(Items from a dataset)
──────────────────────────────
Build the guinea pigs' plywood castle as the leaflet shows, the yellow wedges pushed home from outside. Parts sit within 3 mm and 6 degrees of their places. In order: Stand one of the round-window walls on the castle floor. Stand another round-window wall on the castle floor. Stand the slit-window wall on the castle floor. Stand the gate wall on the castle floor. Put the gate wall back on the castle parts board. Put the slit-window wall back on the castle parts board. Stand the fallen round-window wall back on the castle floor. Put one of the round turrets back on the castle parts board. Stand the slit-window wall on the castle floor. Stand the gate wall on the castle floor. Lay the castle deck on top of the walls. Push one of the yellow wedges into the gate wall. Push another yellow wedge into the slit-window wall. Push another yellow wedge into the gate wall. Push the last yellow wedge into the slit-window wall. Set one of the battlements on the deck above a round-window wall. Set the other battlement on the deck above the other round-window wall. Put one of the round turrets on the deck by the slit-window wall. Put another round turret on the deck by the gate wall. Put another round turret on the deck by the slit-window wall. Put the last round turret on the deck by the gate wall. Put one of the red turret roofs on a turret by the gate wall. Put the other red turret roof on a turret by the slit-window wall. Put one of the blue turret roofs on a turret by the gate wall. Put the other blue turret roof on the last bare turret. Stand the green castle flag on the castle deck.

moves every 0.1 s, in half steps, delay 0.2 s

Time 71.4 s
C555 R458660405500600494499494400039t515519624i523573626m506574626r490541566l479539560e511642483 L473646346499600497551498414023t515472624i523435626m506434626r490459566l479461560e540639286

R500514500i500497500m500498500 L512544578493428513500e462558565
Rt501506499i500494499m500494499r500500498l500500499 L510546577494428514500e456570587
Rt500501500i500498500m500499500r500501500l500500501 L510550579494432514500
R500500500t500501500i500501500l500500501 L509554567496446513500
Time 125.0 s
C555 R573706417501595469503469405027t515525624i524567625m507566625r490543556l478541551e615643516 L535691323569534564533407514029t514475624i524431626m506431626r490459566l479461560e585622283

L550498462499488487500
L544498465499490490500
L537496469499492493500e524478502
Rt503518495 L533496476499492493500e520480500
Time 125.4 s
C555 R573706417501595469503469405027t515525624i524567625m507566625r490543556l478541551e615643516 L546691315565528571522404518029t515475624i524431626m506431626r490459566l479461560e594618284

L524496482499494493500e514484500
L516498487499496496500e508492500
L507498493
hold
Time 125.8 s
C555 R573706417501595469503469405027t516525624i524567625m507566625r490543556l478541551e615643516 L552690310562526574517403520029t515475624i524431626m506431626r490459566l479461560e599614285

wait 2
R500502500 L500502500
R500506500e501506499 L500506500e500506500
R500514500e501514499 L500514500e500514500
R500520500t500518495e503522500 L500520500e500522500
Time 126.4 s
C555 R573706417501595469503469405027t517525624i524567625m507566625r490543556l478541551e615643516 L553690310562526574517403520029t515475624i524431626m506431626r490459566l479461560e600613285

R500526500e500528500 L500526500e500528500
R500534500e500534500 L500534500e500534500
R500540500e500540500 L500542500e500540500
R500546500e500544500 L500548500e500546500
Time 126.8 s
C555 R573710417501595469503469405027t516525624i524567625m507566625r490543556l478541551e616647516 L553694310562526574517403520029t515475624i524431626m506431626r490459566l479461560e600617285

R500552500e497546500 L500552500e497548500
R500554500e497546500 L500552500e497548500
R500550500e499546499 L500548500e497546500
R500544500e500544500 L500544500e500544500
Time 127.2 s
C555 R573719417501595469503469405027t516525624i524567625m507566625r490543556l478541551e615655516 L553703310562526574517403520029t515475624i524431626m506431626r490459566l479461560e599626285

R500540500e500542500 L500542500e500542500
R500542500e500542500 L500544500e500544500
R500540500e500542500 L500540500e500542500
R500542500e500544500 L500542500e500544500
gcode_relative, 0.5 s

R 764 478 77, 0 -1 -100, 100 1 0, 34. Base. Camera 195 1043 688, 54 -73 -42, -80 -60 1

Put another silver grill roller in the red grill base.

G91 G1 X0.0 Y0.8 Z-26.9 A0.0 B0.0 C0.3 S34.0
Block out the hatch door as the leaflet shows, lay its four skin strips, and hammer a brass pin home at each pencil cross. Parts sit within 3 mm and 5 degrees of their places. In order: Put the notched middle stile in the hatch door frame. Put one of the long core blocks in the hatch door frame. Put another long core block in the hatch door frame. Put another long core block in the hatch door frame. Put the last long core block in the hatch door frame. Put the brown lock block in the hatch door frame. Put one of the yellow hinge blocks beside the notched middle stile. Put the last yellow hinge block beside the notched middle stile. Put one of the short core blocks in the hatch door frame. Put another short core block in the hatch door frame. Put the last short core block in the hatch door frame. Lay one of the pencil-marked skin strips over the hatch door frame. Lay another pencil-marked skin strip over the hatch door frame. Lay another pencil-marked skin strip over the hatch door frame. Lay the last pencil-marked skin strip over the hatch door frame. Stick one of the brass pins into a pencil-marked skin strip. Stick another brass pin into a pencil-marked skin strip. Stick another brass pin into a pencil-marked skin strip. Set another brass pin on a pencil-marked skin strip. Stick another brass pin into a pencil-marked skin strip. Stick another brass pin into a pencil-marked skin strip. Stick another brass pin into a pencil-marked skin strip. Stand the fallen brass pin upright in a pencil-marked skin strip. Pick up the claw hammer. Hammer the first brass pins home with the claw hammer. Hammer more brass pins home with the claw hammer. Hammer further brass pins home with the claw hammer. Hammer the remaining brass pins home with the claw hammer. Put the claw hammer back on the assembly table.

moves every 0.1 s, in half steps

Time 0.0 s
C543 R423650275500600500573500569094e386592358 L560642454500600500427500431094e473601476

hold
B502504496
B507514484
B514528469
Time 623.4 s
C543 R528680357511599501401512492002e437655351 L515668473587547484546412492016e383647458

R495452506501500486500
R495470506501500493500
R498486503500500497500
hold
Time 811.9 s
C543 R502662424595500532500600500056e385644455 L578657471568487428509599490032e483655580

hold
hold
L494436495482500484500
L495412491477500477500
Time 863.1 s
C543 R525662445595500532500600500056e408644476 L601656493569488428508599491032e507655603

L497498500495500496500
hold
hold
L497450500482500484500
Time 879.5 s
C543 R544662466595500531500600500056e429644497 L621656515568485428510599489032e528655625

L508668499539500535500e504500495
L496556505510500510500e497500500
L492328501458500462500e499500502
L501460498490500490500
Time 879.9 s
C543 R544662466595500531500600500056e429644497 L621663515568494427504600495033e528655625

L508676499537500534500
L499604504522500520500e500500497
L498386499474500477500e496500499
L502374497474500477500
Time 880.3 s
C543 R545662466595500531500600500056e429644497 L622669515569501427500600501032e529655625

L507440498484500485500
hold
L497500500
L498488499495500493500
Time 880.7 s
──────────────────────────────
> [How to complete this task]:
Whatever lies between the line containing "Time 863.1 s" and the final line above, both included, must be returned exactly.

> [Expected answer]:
Time 863.1 s
C543 R525662445595500532500600500056e408644476 L601656493569488428508599491032e507655603

L497498500495500496500
hold
hold
L497450500482500484500
Time 879.5 s
C543 R544662466595500531500600500056e429644497 L621656515568485428510599489032e528655625

L508668499539500535500e504500495
L496556505510500510500e497500500
L492328501458500462500e499500502
L501460498490500490500
Time 879.9 s
C543 R544662466595500531500600500056e429644497 L621663515568494427504600495033e528655625

L508676499537500534500
L499604504522500520500e500500497
L498386499474500477500e496500499
L502374497474500477500
Time 880.3 s
C543 R545662466595500531500600500056e429644497 L622669515569501427500600501032e529655625

L507440498484500485500
hold
L497500500
L498488499495500493500
Time 880.7 s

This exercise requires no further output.